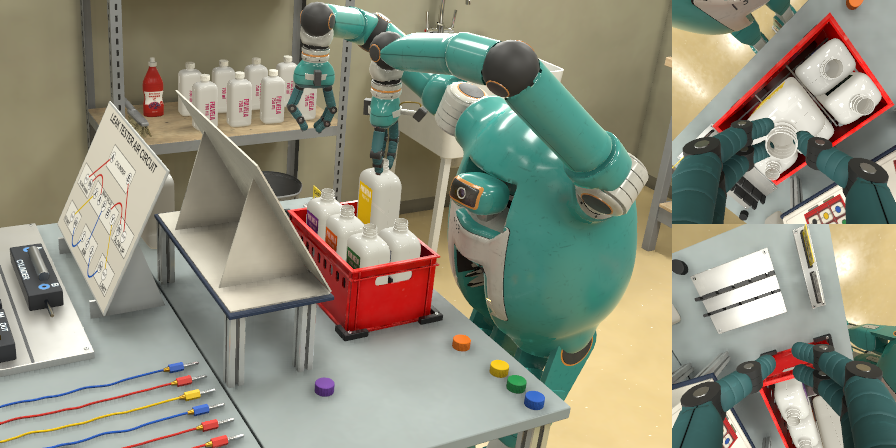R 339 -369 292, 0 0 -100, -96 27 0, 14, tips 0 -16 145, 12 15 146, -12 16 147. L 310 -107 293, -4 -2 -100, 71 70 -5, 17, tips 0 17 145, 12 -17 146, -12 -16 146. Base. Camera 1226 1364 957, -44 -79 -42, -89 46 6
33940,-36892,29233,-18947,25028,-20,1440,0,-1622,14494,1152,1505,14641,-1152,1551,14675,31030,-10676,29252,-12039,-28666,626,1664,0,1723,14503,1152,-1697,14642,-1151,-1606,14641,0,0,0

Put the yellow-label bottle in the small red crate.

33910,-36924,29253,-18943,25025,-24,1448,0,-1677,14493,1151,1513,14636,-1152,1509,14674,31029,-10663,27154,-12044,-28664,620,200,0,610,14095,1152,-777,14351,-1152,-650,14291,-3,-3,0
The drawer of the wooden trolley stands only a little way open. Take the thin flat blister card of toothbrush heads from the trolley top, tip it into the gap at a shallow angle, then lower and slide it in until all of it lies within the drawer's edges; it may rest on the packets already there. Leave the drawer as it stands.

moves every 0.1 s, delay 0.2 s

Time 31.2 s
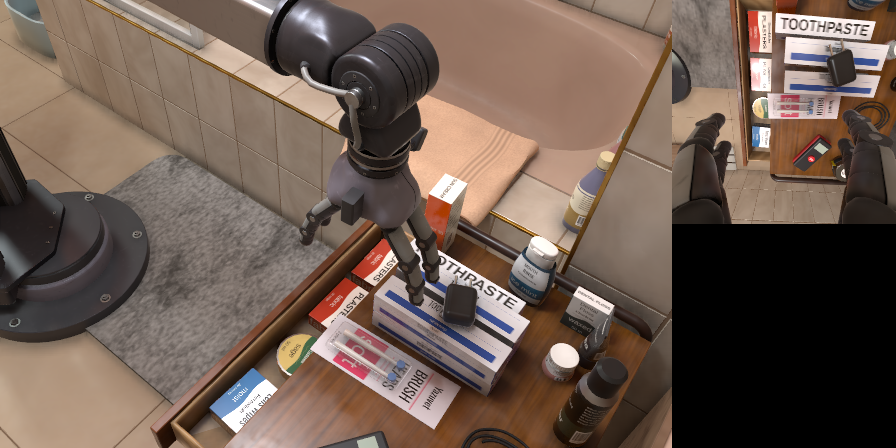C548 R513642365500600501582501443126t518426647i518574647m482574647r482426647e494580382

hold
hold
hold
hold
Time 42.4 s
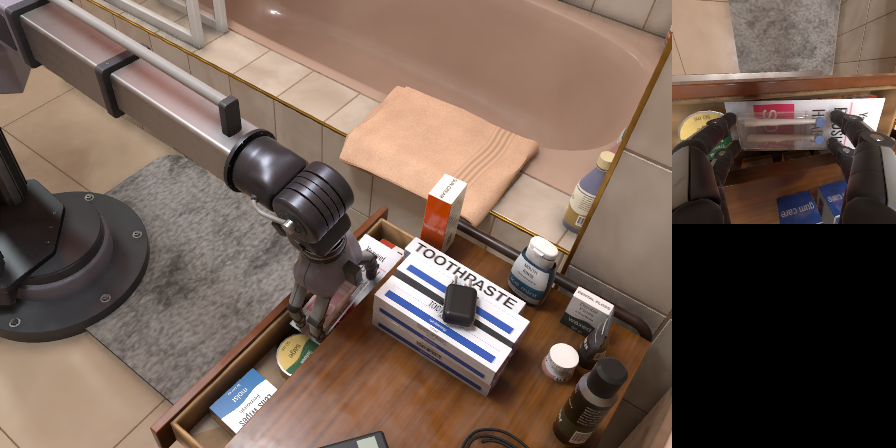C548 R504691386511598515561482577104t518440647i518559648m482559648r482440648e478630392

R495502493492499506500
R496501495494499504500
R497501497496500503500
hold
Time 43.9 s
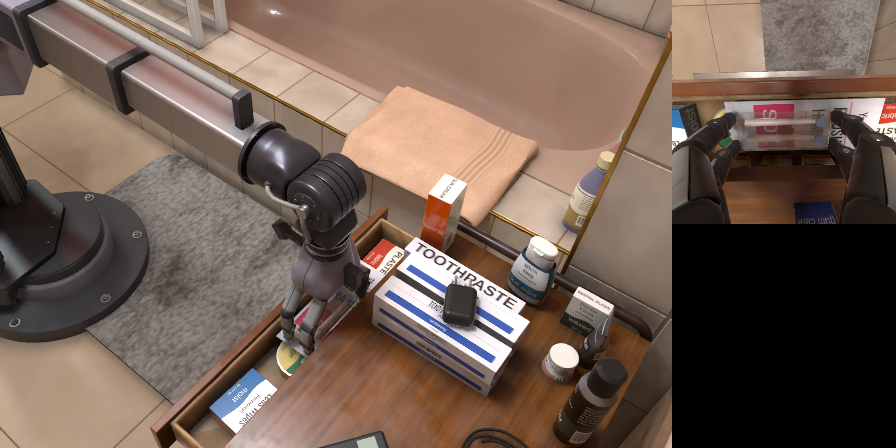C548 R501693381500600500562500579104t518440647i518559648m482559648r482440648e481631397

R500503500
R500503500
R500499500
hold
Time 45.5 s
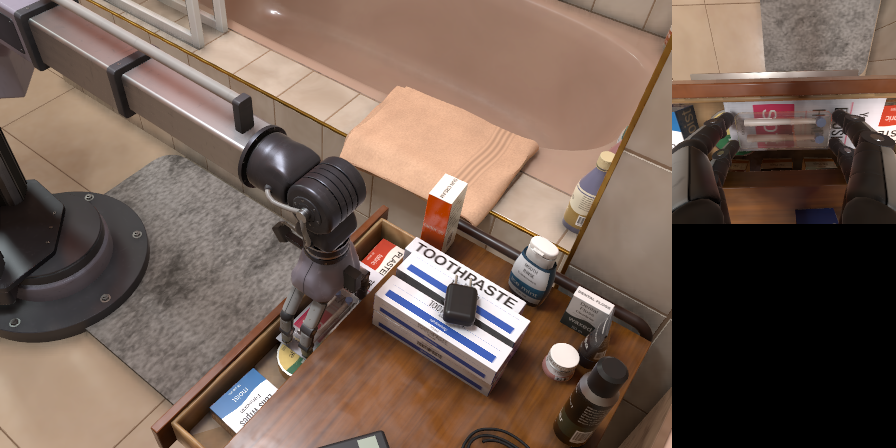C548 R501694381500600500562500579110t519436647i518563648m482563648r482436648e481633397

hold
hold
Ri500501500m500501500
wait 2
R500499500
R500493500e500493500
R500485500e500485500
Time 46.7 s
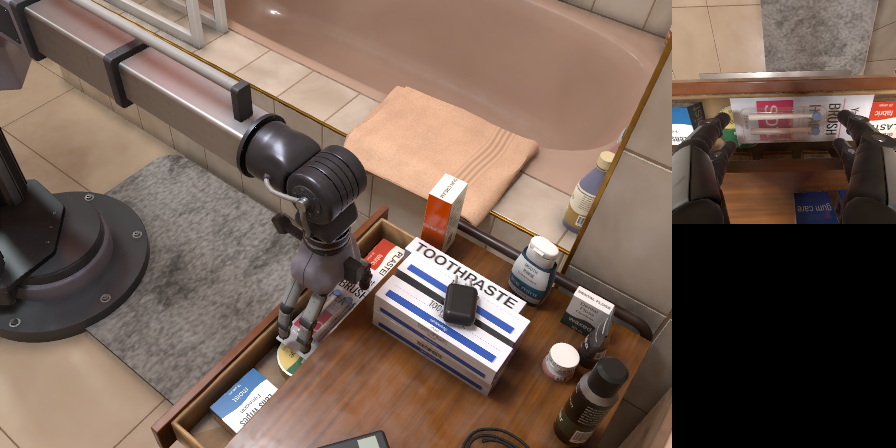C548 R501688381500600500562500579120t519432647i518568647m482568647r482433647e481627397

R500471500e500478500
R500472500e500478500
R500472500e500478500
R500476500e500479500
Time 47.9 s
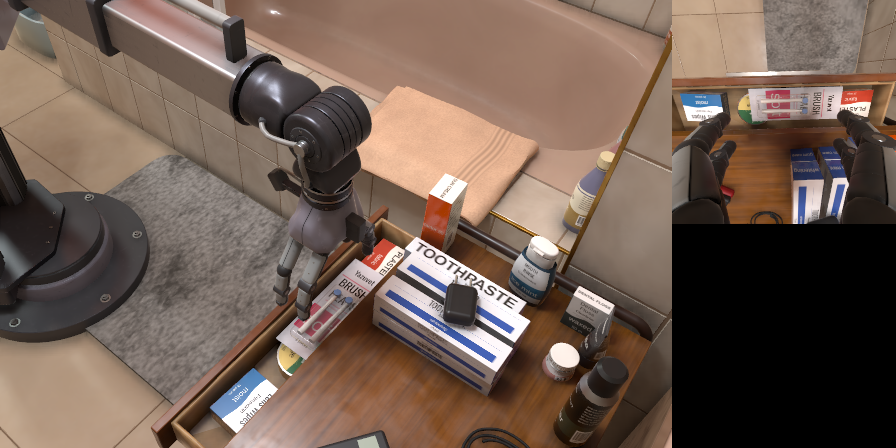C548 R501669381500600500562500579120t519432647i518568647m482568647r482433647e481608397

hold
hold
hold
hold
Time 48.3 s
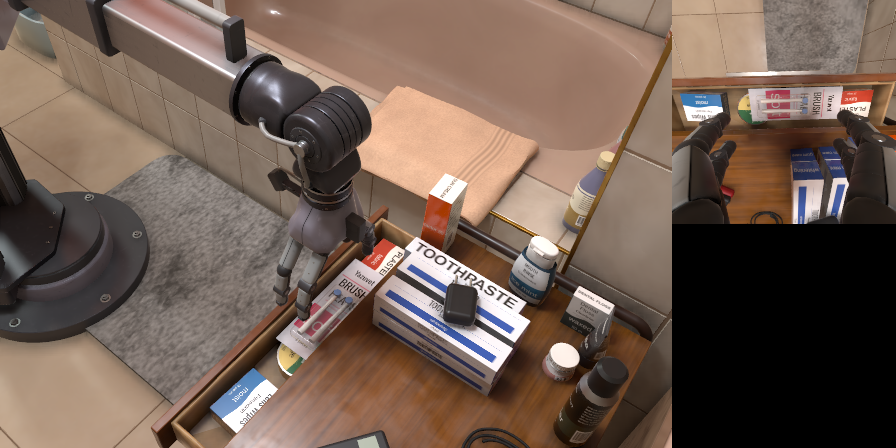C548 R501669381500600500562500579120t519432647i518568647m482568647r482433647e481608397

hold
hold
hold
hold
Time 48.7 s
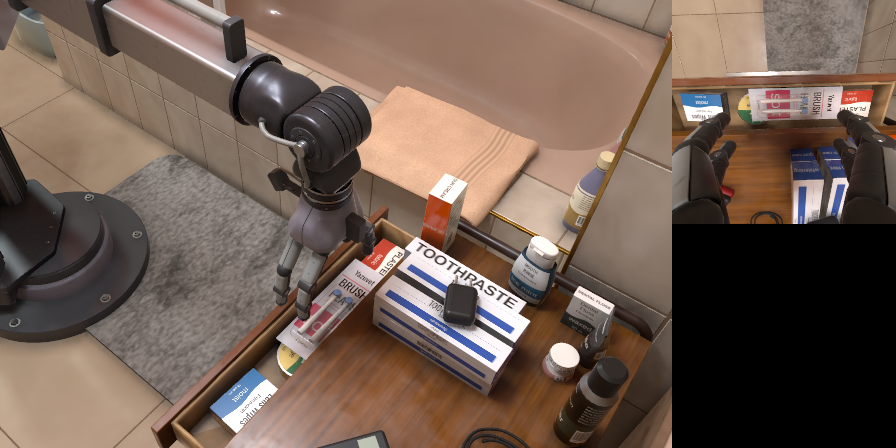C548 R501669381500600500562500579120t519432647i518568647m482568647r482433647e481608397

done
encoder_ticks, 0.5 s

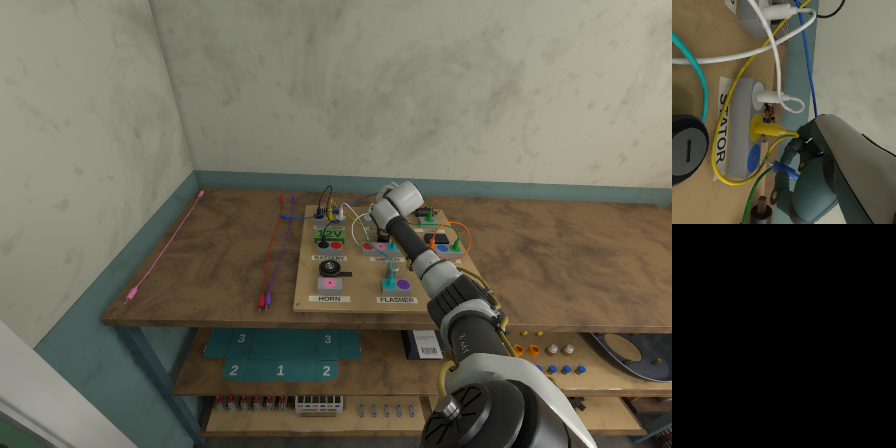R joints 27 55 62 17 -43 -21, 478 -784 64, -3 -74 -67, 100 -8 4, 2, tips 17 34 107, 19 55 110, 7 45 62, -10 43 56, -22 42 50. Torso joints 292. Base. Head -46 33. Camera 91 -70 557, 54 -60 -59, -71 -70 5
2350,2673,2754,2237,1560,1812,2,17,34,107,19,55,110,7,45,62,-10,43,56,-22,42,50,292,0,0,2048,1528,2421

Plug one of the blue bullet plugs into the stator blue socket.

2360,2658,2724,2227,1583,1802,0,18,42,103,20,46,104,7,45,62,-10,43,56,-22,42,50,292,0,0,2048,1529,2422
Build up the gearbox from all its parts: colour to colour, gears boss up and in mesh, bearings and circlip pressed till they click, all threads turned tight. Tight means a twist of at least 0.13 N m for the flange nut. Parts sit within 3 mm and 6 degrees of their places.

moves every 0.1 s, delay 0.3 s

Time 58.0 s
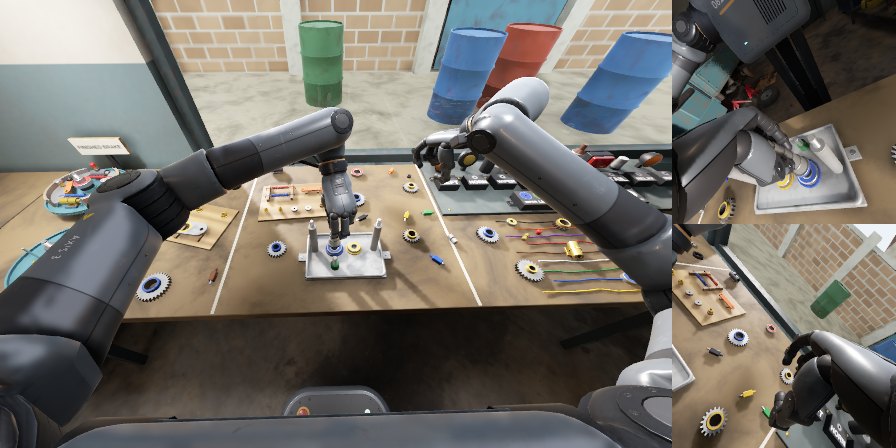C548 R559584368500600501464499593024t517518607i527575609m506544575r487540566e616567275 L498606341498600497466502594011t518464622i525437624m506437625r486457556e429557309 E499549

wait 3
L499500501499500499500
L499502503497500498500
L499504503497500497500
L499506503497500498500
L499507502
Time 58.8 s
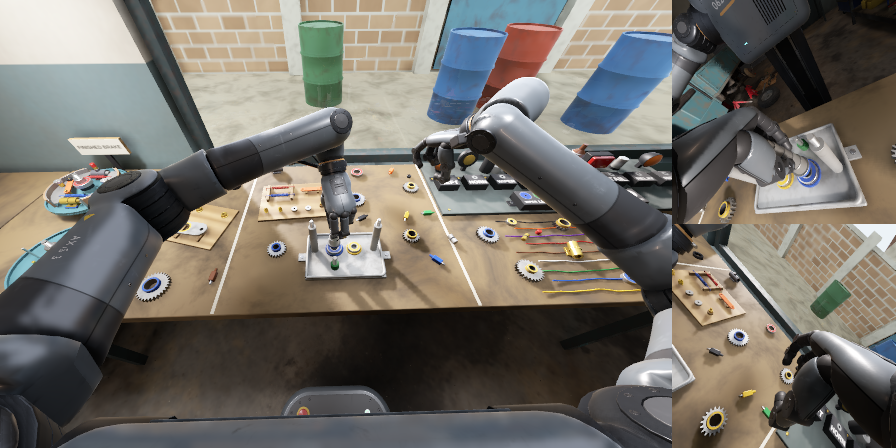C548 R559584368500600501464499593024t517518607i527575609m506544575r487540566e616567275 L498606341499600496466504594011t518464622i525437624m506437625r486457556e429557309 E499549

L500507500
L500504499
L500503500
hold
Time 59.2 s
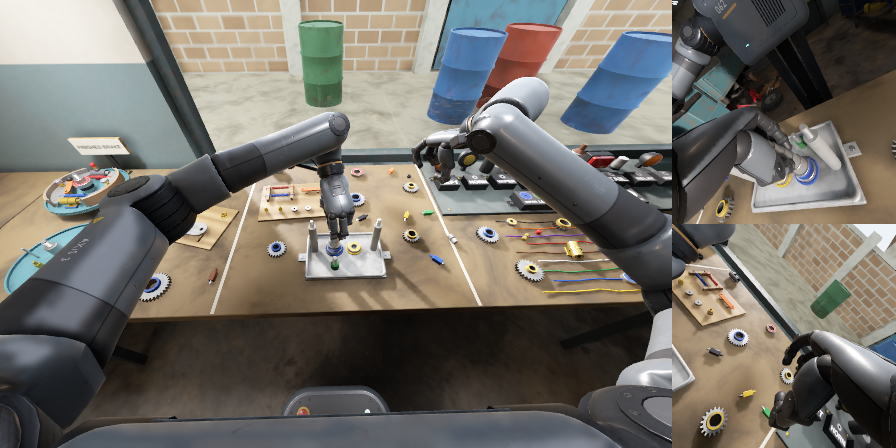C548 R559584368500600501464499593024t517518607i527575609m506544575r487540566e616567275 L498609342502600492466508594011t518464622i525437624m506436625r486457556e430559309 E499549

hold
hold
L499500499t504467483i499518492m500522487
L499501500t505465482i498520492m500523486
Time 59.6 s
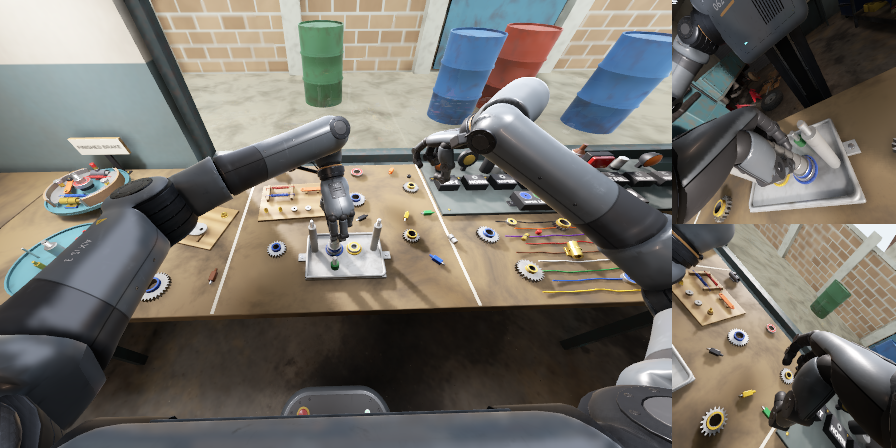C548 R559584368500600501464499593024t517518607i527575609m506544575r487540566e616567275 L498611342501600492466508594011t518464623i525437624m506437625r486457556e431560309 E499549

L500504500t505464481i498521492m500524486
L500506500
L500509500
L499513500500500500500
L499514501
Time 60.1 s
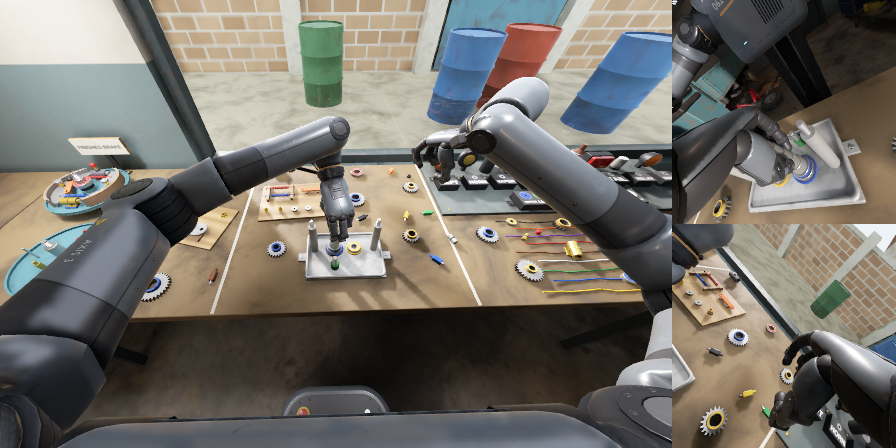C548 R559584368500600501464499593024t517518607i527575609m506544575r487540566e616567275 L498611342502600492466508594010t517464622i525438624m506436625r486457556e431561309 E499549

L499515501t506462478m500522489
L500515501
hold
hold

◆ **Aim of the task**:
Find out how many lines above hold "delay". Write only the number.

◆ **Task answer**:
2